Indicateur | Chiffre | Période |
Morts à Khartoum | 60 000+ | 14 premiers mois |
Déplacés | 12 millions | Depuis avril 2023 |
Ces chiffres, bien qu’impressionnants, ne racontent qu’une partie de l’histoire. Derrière chaque nombre, il y a des familles brisées, des vies interrompues et des traditions piétinées.
Vers une Issue Incertaine
Récemment, l’armée a repris du terrain, notamment l’aéroport de Khartoum, chassant les paramilitaires de vastes zones de la capitale. Une lueur d’espoir ? Pas vraiment.

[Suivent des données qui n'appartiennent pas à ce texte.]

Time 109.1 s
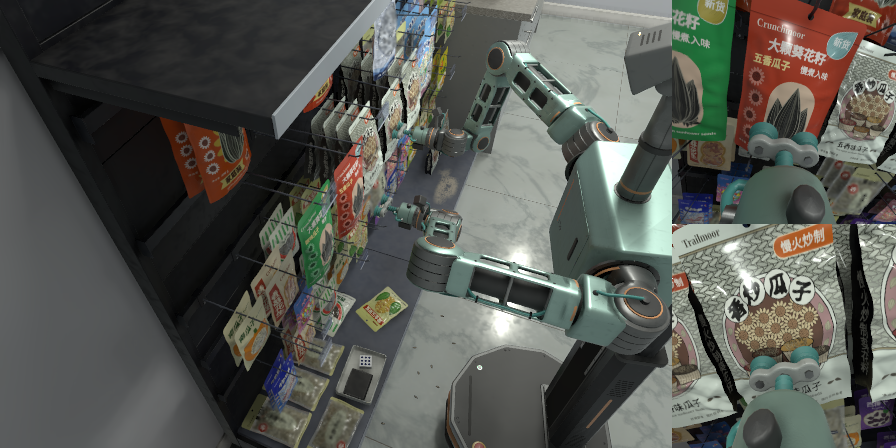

Ces derniers, loin de capituler, continuent leurs assauts dans les quartiers résidentiels et maintiennent leur emprise sur des régions éloignées.
Pour les habitants, la fin des combats reste un mirage. Tant que la guerre perdure, les tombes de fortune continueront de fleurir, rappelant que même dans la mort, la paix reste hors de portée.
Une guerre qui vole aux vivants leur droit de pleurer les morts.
Ce conflit, bien plus qu’une lutte de pouvoir, est une tragédie humaine qui redéfinit les limites de la souffrance. Combien de temps encore les Soudanais devront-ils enterrer leurs proches au milieu des ruines ? La réponse, pour l’instant, reste suspendue dans l’air poussiéreux de Khartoum.